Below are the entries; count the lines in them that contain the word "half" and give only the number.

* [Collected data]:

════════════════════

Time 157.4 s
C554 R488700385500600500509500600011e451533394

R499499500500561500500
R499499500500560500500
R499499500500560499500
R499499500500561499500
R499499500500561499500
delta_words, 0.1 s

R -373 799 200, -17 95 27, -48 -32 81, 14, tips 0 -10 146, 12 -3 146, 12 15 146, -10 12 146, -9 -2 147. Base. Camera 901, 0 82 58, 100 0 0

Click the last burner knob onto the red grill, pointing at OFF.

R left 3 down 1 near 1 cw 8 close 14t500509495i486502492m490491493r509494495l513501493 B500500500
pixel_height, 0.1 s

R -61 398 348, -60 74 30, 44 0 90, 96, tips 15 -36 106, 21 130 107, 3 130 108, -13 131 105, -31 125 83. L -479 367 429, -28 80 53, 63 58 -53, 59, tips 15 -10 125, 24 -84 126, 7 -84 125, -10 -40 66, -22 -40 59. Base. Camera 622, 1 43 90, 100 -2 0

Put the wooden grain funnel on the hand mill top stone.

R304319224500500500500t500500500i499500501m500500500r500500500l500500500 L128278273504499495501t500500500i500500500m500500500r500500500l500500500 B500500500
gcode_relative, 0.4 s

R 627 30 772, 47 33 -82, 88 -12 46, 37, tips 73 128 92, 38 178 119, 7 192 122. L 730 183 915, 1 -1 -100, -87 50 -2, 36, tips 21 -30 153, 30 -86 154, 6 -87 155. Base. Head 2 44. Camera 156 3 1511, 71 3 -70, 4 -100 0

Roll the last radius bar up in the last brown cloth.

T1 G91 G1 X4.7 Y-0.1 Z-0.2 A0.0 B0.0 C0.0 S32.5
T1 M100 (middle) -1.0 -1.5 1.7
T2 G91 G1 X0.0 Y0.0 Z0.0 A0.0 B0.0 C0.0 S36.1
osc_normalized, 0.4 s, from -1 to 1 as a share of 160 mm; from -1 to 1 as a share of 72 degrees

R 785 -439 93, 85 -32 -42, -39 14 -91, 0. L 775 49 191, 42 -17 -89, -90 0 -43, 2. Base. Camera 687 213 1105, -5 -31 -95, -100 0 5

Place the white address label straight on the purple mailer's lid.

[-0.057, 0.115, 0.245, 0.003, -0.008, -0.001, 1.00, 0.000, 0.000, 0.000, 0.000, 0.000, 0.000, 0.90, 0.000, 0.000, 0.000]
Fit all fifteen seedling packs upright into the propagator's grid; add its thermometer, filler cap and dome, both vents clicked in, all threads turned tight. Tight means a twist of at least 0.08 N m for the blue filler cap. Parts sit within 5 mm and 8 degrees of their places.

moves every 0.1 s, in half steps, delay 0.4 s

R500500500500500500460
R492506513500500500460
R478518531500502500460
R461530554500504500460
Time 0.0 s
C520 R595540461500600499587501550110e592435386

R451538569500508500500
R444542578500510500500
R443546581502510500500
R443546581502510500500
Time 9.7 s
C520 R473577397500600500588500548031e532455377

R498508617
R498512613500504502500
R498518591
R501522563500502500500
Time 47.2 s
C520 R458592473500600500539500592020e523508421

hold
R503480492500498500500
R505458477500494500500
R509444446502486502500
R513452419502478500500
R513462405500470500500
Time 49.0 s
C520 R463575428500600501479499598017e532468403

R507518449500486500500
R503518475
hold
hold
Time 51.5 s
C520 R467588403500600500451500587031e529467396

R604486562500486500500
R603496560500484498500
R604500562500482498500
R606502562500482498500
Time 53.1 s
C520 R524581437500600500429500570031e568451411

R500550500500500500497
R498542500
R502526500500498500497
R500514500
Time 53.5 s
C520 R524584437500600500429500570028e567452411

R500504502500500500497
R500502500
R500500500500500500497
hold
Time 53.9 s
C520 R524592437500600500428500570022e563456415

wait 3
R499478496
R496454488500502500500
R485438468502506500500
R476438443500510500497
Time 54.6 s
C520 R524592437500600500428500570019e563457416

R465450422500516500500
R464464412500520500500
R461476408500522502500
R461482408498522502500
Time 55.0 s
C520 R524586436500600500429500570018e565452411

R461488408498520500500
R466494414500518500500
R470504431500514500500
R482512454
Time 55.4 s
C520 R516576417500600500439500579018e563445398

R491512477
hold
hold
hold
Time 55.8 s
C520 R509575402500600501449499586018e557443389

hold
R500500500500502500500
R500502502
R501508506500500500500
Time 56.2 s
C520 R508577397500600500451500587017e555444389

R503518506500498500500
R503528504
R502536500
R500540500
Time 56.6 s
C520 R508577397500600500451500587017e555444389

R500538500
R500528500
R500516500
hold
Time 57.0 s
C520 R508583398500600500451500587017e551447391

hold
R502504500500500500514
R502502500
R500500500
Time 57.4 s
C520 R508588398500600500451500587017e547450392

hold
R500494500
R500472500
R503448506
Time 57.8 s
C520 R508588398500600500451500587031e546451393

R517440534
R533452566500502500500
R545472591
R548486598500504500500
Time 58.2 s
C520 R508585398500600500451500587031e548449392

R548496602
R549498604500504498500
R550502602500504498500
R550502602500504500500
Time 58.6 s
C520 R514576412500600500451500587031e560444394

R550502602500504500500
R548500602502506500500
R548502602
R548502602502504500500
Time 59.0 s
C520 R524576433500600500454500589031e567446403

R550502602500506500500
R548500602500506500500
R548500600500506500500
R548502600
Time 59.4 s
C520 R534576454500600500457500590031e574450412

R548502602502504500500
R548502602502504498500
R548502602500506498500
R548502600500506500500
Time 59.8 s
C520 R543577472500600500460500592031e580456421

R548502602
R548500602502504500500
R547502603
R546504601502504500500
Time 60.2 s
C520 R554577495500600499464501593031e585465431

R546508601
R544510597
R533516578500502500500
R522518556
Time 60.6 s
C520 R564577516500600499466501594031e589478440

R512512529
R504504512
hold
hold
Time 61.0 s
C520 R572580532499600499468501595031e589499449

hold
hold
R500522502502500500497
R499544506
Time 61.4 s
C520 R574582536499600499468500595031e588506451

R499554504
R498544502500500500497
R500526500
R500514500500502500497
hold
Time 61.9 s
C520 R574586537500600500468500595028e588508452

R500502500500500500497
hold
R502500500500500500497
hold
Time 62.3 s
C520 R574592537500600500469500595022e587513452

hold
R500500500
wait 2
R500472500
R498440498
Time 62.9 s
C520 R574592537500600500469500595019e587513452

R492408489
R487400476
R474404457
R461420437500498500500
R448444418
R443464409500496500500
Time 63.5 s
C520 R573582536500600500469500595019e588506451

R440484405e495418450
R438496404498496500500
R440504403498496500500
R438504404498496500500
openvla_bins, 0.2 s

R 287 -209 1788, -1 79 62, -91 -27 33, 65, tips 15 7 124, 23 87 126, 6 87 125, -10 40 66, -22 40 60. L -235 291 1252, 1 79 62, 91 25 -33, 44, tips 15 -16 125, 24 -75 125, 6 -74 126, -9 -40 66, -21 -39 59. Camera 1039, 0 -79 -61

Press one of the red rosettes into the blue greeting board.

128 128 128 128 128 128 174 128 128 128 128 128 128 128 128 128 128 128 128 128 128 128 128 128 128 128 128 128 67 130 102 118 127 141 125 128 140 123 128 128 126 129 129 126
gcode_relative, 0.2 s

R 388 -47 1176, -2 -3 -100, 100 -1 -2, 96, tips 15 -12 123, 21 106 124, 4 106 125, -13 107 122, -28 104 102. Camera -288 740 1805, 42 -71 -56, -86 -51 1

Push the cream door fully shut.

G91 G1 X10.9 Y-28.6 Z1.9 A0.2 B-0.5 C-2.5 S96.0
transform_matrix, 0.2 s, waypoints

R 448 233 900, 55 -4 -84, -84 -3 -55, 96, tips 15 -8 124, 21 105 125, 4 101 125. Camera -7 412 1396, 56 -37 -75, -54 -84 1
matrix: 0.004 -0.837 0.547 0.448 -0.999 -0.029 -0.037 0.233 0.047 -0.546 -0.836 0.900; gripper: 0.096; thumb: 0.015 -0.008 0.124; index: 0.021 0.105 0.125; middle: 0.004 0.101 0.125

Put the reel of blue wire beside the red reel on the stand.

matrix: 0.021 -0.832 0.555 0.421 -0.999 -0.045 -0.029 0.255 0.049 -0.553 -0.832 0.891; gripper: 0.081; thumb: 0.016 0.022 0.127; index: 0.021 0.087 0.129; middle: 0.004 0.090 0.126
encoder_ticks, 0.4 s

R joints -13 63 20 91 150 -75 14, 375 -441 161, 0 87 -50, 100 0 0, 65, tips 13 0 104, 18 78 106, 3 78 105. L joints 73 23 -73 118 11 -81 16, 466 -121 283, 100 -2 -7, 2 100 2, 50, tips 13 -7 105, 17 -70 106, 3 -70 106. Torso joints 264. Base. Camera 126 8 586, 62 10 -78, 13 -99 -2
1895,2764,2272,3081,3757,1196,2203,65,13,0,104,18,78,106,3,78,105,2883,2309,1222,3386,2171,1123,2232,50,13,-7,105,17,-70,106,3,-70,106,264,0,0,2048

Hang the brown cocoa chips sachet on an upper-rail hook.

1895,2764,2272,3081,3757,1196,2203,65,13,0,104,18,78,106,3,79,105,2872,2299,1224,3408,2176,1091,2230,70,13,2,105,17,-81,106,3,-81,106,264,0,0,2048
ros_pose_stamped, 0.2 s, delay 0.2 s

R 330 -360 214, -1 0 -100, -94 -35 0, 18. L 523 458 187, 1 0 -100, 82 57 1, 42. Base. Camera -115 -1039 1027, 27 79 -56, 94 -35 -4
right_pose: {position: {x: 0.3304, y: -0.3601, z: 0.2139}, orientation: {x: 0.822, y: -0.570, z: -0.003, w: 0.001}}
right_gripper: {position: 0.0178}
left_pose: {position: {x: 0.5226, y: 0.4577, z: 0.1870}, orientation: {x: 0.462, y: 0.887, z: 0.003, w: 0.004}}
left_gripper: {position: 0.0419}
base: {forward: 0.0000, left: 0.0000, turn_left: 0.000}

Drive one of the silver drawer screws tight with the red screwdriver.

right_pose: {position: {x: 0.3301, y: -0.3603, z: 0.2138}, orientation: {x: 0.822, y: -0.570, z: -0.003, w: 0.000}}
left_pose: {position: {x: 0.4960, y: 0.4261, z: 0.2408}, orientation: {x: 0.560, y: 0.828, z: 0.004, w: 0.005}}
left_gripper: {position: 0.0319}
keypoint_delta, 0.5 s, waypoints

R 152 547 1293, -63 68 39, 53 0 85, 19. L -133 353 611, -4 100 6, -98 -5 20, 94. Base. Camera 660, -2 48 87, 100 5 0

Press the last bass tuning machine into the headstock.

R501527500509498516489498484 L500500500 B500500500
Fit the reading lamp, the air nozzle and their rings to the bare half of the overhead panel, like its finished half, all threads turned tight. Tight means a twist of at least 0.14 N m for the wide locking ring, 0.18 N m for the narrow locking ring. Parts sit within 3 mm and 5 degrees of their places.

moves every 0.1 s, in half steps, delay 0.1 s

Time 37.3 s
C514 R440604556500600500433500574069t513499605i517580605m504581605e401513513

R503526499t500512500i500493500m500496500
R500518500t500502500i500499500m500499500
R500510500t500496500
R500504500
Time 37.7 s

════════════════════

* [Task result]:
3